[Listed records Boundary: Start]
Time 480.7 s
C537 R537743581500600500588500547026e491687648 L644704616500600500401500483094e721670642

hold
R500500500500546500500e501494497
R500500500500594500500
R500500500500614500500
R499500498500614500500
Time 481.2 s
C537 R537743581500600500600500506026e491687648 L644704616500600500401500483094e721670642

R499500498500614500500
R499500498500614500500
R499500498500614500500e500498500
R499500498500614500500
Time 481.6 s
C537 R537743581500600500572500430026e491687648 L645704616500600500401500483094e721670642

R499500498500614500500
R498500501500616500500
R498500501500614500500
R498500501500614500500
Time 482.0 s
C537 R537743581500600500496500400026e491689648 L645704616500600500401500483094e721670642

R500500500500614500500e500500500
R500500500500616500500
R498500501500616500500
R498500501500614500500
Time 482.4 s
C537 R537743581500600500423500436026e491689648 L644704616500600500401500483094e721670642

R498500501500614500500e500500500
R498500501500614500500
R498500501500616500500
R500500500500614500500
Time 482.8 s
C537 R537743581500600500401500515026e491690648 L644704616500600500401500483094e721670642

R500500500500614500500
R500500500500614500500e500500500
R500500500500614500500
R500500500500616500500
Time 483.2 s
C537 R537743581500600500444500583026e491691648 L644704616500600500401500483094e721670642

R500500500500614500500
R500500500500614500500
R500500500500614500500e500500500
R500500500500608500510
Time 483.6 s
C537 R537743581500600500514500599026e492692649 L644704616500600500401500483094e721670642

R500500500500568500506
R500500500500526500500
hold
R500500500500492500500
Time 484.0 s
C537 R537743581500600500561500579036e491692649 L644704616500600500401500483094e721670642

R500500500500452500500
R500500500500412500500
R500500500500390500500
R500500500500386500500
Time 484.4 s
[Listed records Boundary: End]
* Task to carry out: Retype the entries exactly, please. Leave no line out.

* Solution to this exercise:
Time 480.7 s
C537 R537743581500600500588500547026e491687648 L644704616500600500401500483094e721670642

hold
R500500500500546500500e501494497
R500500500500594500500
R500500500500614500500
R499500498500614500500
Time 481.2 s
C537 R537743581500600500600500506026e491687648 L644704616500600500401500483094e721670642

R499500498500614500500
R499500498500614500500
R499500498500614500500e500498500
R499500498500614500500
Time 481.6 s
C537 R537743581500600500572500430026e491687648 L645704616500600500401500483094e721670642

R499500498500614500500
R498500501500616500500
R498500501500614500500
R498500501500614500500
Time 482.0 s
C537 R537743581500600500496500400026e491689648 L645704616500600500401500483094e721670642

R500500500500614500500e500500500
R500500500500616500500
R498500501500616500500
R498500501500614500500
Time 482.4 s
C537 R537743581500600500423500436026e491689648 L644704616500600500401500483094e721670642

R498500501500614500500e500500500
R498500501500614500500
R498500501500616500500
R500500500500614500500
Time 482.8 s
C537 R537743581500600500401500515026e491690648 L644704616500600500401500483094e721670642

R500500500500614500500
R500500500500614500500e500500500
R500500500500614500500
R500500500500616500500
Time 483.2 s
C537 R537743581500600500444500583026e491691648 L644704616500600500401500483094e721670642

R500500500500614500500
R500500500500614500500
R500500500500614500500e500500500
R500500500500608500510
Time 483.6 s
C537 R537743581500600500514500599026e492692649 L644704616500600500401500483094e721670642

R500500500500568500506
R500500500500526500500
hold
R500500500500492500500
Time 484.0 s
C537 R537743581500600500561500579036e491692649 L644704616500600500401500483094e721670642

R500500500500452500500
R500500500500412500500
R500500500500390500500
R500500500500386500500
Time 484.4 s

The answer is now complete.